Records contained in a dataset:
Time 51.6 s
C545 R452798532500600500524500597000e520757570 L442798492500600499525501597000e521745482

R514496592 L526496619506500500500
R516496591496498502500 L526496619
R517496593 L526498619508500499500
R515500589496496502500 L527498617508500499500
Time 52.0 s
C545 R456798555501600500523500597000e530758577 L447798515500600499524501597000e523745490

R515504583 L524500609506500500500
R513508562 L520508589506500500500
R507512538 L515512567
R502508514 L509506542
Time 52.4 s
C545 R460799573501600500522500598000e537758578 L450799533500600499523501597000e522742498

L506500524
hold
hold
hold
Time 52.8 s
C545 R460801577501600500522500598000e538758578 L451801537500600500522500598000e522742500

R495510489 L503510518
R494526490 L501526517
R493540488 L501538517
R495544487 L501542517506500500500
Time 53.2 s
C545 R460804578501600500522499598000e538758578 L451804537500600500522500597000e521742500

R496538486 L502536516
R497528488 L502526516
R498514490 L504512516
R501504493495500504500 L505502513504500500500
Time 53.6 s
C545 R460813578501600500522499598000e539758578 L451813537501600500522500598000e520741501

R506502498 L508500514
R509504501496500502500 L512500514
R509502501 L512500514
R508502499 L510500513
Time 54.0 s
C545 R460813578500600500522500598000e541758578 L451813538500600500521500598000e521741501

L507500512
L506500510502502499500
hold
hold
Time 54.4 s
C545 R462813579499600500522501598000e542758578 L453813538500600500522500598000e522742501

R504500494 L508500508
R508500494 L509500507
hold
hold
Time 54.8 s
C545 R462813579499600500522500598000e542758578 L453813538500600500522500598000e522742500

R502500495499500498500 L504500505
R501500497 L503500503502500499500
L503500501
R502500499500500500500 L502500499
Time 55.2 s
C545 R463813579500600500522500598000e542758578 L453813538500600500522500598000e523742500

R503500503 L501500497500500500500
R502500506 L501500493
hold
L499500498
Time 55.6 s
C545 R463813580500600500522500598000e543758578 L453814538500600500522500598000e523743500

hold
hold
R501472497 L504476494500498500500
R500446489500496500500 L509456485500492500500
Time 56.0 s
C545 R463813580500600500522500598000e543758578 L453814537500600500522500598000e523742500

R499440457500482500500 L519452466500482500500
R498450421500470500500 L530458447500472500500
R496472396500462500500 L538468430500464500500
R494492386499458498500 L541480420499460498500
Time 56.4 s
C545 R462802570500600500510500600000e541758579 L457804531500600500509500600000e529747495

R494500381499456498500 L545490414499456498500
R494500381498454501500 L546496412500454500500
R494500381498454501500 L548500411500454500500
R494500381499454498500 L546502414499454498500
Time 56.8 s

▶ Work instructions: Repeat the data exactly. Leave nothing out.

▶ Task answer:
Time 51.6 s
C545 R452798532500600500524500597000e520757570 L442798492500600499525501597000e521745482

R514496592 L526496619506500500500
R516496591496498502500 L526496619
R517496593 L526498619508500499500
R515500589496496502500 L527498617508500499500
Time 52.0 s
C545 R456798555501600500523500597000e530758577 L447798515500600499524501597000e523745490

R515504583 L524500609506500500500
R513508562 L520508589506500500500
R507512538 L515512567
R502508514 L509506542
Time 52.4 s
C545 R460799573501600500522500598000e537758578 L450799533500600499523501597000e522742498

L506500524
hold
hold
hold
Time 52.8 s
C545 R460801577501600500522500598000e538758578 L451801537500600500522500598000e522742500

R495510489 L503510518
R494526490 L501526517
R493540488 L501538517
R495544487 L501542517506500500500
Time 53.2 s
C545 R460804578501600500522499598000e538758578 L451804537500600500522500597000e521742500

R496538486 L502536516
R497528488 L502526516
R498514490 L504512516
R501504493495500504500 L505502513504500500500
Time 53.6 s
C545 R460813578501600500522499598000e539758578 L451813537501600500522500598000e520741501

R506502498 L508500514
R509504501496500502500 L512500514
R509502501 L512500514
R508502499 L510500513
Time 54.0 s
C545 R460813578500600500522500598000e541758578 L451813538500600500521500598000e521741501

L507500512
L506500510502502499500
hold
hold
Time 54.4 s
C545 R462813579499600500522501598000e542758578 L453813538500600500522500598000e522742501

R504500494 L508500508
R508500494 L509500507
hold
hold
Time 54.8 s
C545 R462813579499600500522500598000e542758578 L453813538500600500522500598000e522742500

R502500495499500498500 L504500505
R501500497 L503500503502500499500
L503500501
R502500499500500500500 L502500499
Time 55.2 s
C545 R463813579500600500522500598000e542758578 L453813538500600500522500598000e523742500

R503500503 L501500497500500500500
R502500506 L501500493
hold
L499500498
Time 55.6 s
C545 R463813580500600500522500598000e543758578 L453814538500600500522500598000e523743500

hold
hold
R501472497 L504476494500498500500
R500446489500496500500 L509456485500492500500
Time 56.0 s
C545 R463813580500600500522500598000e543758578 L453814537500600500522500598000e523742500

R499440457500482500500 L519452466500482500500
R498450421500470500500 L530458447500472500500
R496472396500462500500 L538468430500464500500
R494492386499458498500 L541480420499460498500
Time 56.4 s
C545 R462802570500600500510500600000e541758579 L457804531500600500509500600000e529747495

R494500381499456498500 L545490414499456498500
R494500381498454501500 L546496412500454500500
R494500381498454501500 L548500411500454500500
R494500381499454498500 L546502414499454498500
Time 56.8 s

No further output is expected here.